Yep, I'm a bitch like that. And no, I won't apologize for it.
When you subsidize a behavior, you get more of it. Stop subsidizing stupid.
Daghain at February 6, 2012 6:51 PM
I have found that women like Flynne make excellent efficient workers, and especially high level executive assistants. When the time comes for me to get one, in the back of my mind I've always wanted a woman fitting Flynne's profile in regards to age, kids, work ethic etc. I do notice they like to pass women off like that due to age, and salary requirements but I say you must pay someone accordingly and not be stingy with wages.
After all people have been stingy with me (when the company is making tons of profits) and I know how that feels like. I mean I do have to support my pets, cant imagine the worry that comes when it's actually kids.

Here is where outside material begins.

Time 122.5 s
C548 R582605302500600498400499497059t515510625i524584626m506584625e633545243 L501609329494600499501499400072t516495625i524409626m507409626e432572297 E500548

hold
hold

Purplepen at February 6, 2012 9:34 PM
I agree the unemployment office is almost totally worthless. To me, they at least had the honor to admit it - well, they weren't much help for people had skills beyond the most basic. They did have 1 day classes on things like Word that were free if you councilor recommended it for you.
Looking at the people I have personally known on unemployment - People who are used to working and getting rewards significantly more than unemployment. All but one of co-workers was out there working to get another job. The one who didn't - well in all the years we worked in the same department I have no idea what she did (if anything) but for about 2 month period. She didn't really start looking for a job hard till her unemployment was about to run out. This based on her facebook postings.
The real problem is people who are used to getting stuff for free. My ex-SIL lived off the nice things bought with my brother's income. She has been on some sort of gov't assistance since they divorced.
One of the problems, I feel, is that so many jobs pay little (or even not as much as) unemployment.
Another problem is the re-calc problem. If you take contract work that will be used as your income for the next re-calc. One couples struggle detailed on the news showed that they had taken contract work - one for 3 months the other for 2. After so long unemployment is reevaluated. Since they had worked in the time frame that was new value - they had been getting each ~500$, now since they had worked so little they qualified for $0 each...yet if they had not worked at all, it would have been the original amounts.
The Former Banker at February 6, 2012 10:41 PM
"I have found that women like Flynne make excellent efficient workers,..."
Flynne has her own .30-'06... {heart}{heart}{heart}
Now, enjoy this lifestyle advice from Jenna Marbles! How to Trick People Into Thinking You're Rich
Radwaste at February 7, 2012 4:22 PM
The new class distinction is between the productive class and the entitlement class. Neither of these breaks along traditional economic-class lines.